A 2019 review of cancer studies reported that most studies showed no-effect levels for tumors, and the authors concluded that “at non-toxic dosages, thresholds exist for the induction of experimental cancer by all types of carcinogens.”
Why Does the EPA Keep Using the LNT Model?
EPA knows its model is flawed, but pressure from competing constituencies, such as environmental groups and industry, has frozen the agency in place. EPA last updated its Cancer Guidelines in 2005.
In 2019, the EPA held a public meeting of its Science Advisory Board (SAB) to discuss updating the guidelines. Critics immediately pounced on the effort, with the journal Science reporting, “On the current timeline, the SAB, which has been stocked with industry-friendly members during the Trump Administration, could bless the new guidelines before any potential new administration could take office in 2021- making them harder to undo.”

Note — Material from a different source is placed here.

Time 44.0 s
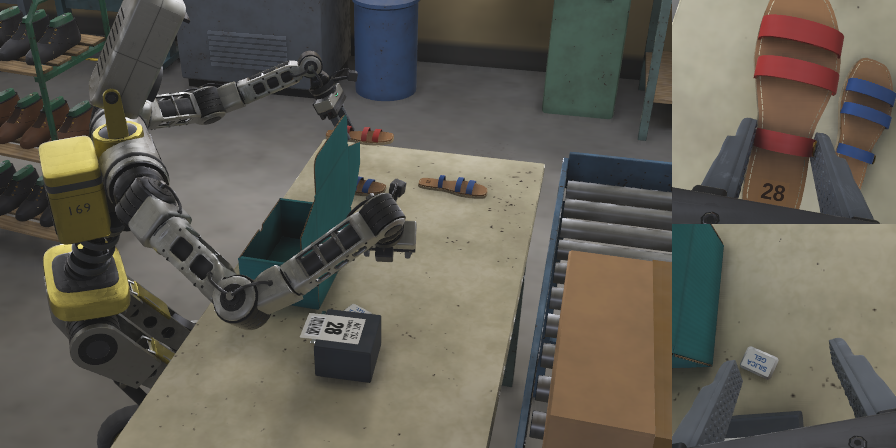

As is evident in the Science article, the topic has become highly politicized, with claims that regulations will be loosened and the risk of cancer will increase if the EPA stops using the LNT model. There are accusations that using anything other than the LNT is not health-protective and that it is an industry-driven campaign to loosen restrictions on toxic chemicals.
Since the 2019 SAB meeting, EPA has largely remained quiet about revising its cancer risk assessment. The Biden Administration took a “do not rock the boat” approach, and the current Trump Administration has not spoken publicly on the issue.
Moving Forward
It is time to get risk assessment and its models right. The Administration should create a commission to evaluate which models are appropriate for cancer risk assessment across the government. The commission should be time-limited and composed of scientists and practitioners from diverse backgrounds and viewpoints. Getting this right isn’t about loosening or tightening regulations; it’s about building an assessment grounded in science that reflects biology rather than a model a Nobel laureate bent to fit his conclusions 70 years ago.